Home Forums Nazca Questions and Answers Direction for building spiral Bragg gratings Reply To: Direction for building spiral Bragg gratings


Dear Ronald,

The pictures above didn’t seem to post, so I’ll attach an imgur link of the pictures: https://imgur.com/a/NEC8ubq

Regarding the code I’m considering modifying with the polygons:

def MEMSGSLBG(N=1000,per=0.300,duty=0.5,width=0.5,wmin=0.5,wmax=1.5,layer=1,alph=0.39,n=8,wsleeve=5,layerp=2):#memory efficient super gaussian
    #name = 'SGSLBG'
    name = 'SGSLBG_N'+str(int(N))+"_P"+str(int(1000*per))+"_D"+str(int(100*duty))+"W"+str(int(width*1000))+"_WX"+str(int(wmax*1000))+"_WM"+str(int(wmin*1000));
    #build from (0,0)
    maxpg =500 #maximum periods per polygon object
    L = N*per;
    tooth = per*duty;
    gap = per*(1-duty);
    bH = wmin/2.;
    with nd.Cell(name=name) as cell:
        for k in range(0,N):
            if k==0: #initialze
                polypts_sleeve_L=[]#initialize sleeve polygons
            elif k%maxpg == 0: #close polygon exceeding maximum periods per polygon and start new polygon
                nd.Polygon(points=polypts,layer=layer).put(0,0,0)#place at true coordinates
            z = per*(k+duty/2.) #eval at major element midpoint
            fz = math.exp(-.5*pow(((z/L)-.5)/alph,n))
            fzx = (wmax-width)*fz;
            fzm = (width-wmin)*fz;

            rectx = nd.geometries.transform(points=nd.geometries.box(length=tooth,width=width+fzx),move=(k*per,0,0))
            polypts[int(len(polypts)/2):int(len(polypts)/2)] = rectx #insert into polygon list
            rectm = nd.geometries.transform(points=nd.geometries.box(length=gap,width=width-fzm),move=((k+duty)*per,0,0))
            polypts[int(len(polypts)/2):int(len(polypts)/2)] = rectm #insert into polygon list
        nd.Polygon(points=polypts,layer=layer).put(0,0,0)#place at true coordinates any remainder shape


    return cell

I would like to have the grating elements (rectx and rectm) follow a curve, and after talking it over with a colleague, he suggested changing the move part of the code to follow a curve, calculating the points necessary for x, y, and angle.
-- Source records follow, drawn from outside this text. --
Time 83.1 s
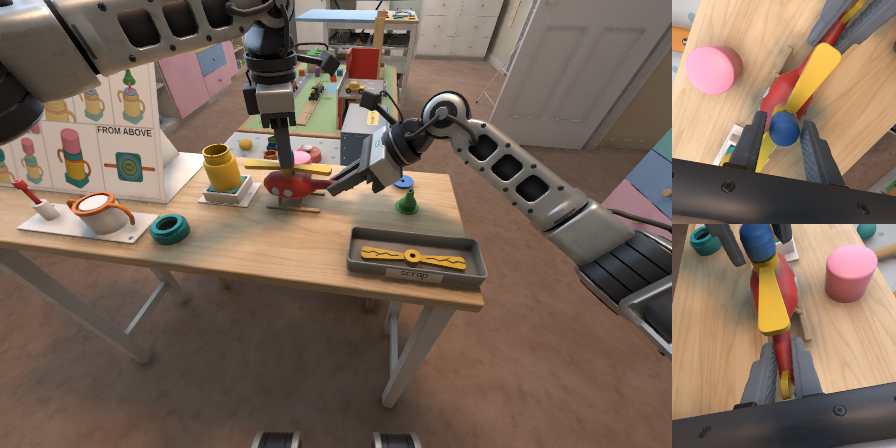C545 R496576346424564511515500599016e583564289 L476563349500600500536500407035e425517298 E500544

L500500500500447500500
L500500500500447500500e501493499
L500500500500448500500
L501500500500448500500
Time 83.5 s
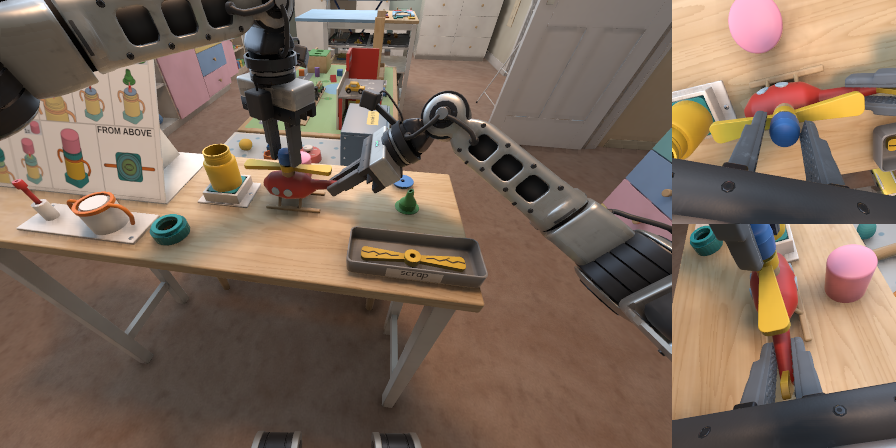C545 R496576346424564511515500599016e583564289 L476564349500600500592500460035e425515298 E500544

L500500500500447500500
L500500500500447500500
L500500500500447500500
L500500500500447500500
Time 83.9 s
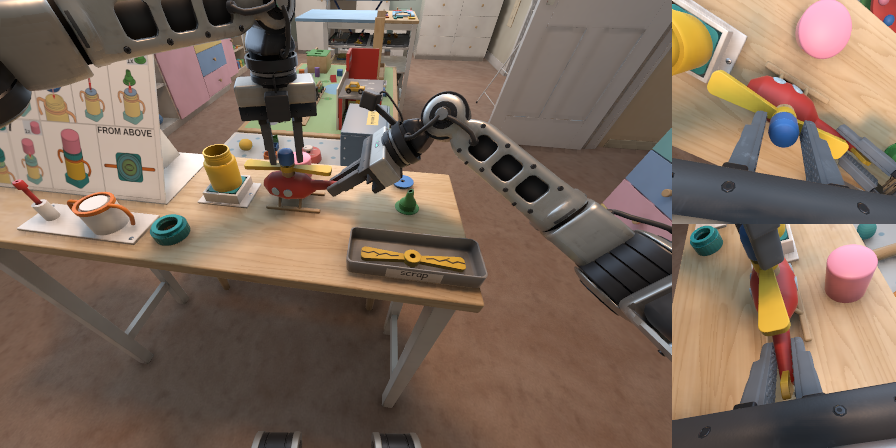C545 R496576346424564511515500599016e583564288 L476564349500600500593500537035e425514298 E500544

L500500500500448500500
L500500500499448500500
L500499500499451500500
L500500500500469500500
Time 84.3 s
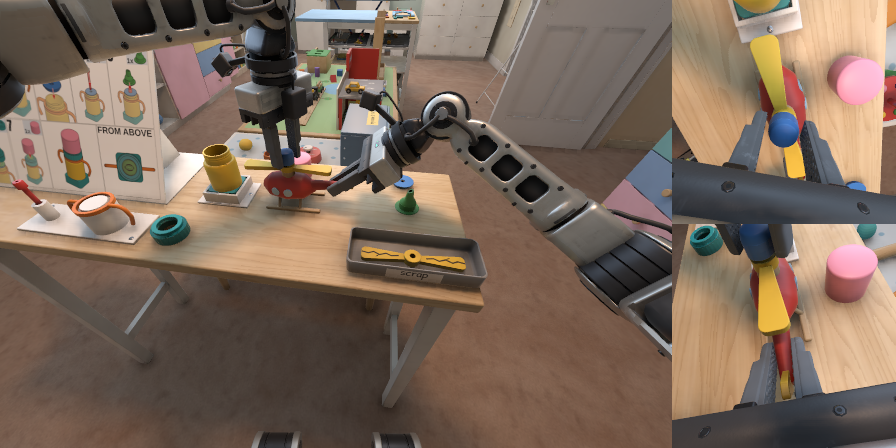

Based off this, we think there will be a problem where the interface where two differently angled elements will have a “dip” in the resulting layout and believe that adding another point on the larger rectangle should do the trick.

Do you think this is similar to the direction you proposed? Is the fix we proposed the correct way to go about it?

Thank you,